An Introduction to healthyR

code
rtip
healthyr
Author

Steven P. Sanderson II, MPH

Published

June 13, 2024

Introduction

This article will introduce you to the healthyR package. healthyR is a package that provides functions for analyzing and visualizing health-related data. It is designed to make it easier for health professionals and researchers to work with health data in R. It is an experimental package that is still under active development, so some functions may change in the future along with the package structure and scope.

Unfortunately, the package needs some love and attention. Which I am trying to give it. Given that information, I will be updating the package to include more functions and improve the existing ones. I will also be updating the documentation and adding more examples to help users get started with the package.

So let’s get started!

Installation

You can easily install the healthyR package from CRAN or GitHub if you want to live in dev land.

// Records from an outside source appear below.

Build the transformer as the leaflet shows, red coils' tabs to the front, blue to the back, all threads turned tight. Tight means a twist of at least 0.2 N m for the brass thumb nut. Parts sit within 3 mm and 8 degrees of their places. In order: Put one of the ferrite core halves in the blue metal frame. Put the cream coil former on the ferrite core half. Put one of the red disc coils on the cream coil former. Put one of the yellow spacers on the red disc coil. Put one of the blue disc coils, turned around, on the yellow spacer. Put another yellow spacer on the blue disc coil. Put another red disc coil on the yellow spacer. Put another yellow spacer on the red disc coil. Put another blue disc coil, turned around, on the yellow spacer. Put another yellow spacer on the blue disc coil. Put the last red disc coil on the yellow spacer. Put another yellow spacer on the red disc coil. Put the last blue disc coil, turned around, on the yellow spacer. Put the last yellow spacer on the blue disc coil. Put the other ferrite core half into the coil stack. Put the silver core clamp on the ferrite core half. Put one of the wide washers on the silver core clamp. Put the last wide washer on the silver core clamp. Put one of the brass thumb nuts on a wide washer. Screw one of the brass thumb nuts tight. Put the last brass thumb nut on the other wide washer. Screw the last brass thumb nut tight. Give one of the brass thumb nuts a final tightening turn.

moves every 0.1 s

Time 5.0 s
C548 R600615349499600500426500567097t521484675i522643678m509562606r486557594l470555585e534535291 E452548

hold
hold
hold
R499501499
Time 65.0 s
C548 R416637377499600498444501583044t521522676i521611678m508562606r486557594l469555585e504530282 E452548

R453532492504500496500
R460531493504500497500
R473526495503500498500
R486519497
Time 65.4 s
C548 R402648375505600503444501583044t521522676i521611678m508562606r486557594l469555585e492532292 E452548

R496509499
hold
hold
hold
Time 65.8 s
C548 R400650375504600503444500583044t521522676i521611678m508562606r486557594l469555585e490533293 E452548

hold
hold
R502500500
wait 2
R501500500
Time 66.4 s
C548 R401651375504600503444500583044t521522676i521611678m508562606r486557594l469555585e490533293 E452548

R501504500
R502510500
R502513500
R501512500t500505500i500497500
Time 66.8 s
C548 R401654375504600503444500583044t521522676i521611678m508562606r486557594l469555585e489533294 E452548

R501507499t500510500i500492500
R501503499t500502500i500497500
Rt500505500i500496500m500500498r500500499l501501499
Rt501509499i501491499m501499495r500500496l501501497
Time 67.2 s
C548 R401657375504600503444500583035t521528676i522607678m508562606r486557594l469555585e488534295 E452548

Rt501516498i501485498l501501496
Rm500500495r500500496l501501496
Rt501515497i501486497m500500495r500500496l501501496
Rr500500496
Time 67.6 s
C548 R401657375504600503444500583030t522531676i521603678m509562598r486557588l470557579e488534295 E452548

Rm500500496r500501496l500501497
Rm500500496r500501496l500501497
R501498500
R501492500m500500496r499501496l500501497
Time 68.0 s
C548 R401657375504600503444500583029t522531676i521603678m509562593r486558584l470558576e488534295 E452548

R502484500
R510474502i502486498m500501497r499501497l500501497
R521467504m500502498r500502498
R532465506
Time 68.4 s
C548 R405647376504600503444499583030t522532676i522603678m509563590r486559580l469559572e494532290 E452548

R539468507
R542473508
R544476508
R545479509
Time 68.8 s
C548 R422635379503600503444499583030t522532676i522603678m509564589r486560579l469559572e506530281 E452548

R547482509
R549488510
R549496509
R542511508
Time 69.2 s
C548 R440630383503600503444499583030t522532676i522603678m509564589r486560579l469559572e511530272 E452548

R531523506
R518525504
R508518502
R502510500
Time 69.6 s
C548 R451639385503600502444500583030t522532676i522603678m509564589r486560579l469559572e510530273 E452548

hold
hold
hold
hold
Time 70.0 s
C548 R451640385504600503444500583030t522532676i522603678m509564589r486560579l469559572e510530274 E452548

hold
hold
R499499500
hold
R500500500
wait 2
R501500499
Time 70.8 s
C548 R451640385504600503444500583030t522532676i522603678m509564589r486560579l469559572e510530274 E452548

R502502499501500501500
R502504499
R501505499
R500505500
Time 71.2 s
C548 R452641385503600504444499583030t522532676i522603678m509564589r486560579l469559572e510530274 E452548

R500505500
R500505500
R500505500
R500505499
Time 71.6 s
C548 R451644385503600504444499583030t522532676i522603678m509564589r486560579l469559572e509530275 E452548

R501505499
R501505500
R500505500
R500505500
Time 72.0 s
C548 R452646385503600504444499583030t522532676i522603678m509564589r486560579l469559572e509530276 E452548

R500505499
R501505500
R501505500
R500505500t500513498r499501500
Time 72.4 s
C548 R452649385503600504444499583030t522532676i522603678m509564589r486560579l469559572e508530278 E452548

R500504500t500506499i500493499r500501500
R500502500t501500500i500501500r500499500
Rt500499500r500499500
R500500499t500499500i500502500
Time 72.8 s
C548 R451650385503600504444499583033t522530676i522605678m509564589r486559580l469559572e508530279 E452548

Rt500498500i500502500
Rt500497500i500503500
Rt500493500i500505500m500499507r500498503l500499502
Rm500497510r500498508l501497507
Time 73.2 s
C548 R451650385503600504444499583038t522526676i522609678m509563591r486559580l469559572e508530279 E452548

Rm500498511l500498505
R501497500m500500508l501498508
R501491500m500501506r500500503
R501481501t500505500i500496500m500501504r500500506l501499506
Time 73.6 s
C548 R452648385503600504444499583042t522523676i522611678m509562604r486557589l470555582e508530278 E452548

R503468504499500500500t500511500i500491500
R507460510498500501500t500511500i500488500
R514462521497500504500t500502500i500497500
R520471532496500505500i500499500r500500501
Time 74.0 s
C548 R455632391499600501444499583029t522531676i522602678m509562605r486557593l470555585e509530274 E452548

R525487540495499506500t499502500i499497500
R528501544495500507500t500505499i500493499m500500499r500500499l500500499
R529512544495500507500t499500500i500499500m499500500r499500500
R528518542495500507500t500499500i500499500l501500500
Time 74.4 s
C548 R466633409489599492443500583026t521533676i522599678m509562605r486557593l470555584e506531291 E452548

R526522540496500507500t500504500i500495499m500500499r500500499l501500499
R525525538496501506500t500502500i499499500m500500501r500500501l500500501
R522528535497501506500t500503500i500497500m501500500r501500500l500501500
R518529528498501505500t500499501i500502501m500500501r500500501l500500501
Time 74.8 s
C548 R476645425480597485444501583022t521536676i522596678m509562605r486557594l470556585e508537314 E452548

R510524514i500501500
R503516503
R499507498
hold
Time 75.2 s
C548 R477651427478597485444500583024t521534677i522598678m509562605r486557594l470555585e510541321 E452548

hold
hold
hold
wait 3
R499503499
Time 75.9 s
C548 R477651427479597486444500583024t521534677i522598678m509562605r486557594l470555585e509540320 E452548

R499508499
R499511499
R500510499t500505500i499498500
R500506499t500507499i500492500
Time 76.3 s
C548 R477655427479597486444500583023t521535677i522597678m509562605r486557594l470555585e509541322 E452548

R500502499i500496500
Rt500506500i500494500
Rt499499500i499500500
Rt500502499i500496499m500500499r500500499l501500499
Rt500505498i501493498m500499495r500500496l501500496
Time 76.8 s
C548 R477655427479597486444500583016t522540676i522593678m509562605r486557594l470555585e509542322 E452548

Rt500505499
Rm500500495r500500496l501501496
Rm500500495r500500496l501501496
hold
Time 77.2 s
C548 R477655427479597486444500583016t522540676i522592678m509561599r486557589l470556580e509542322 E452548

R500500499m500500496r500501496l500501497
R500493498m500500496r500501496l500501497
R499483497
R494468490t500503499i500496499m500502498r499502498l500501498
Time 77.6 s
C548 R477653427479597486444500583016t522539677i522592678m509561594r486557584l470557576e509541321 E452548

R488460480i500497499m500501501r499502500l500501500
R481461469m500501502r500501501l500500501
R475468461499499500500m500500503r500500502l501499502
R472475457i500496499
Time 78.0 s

install.packages("healthyR")

Or alternatively:

# install.packages("devtools")
devtools::install_github("spsanderson/healthyR")

Getting Started

The Goal

The ultimate goal really of this package is to provide a set of functions that are easy to understand and follow. The functions should be able to take in data, process it, and output results in a way that is easy to understand and interpret. The package should also provide functions for visualizing the data in a way that is easy to understand and interpret. In healthycare, at least in my experience there are a great many small rural hospitals that do not have the resources to hire a data scientist or a statistician. This package and in fact the entire healthyverse suite are being designed to help those hospitals and other health organizations that may not have the resources to hire a data scientist or statistician.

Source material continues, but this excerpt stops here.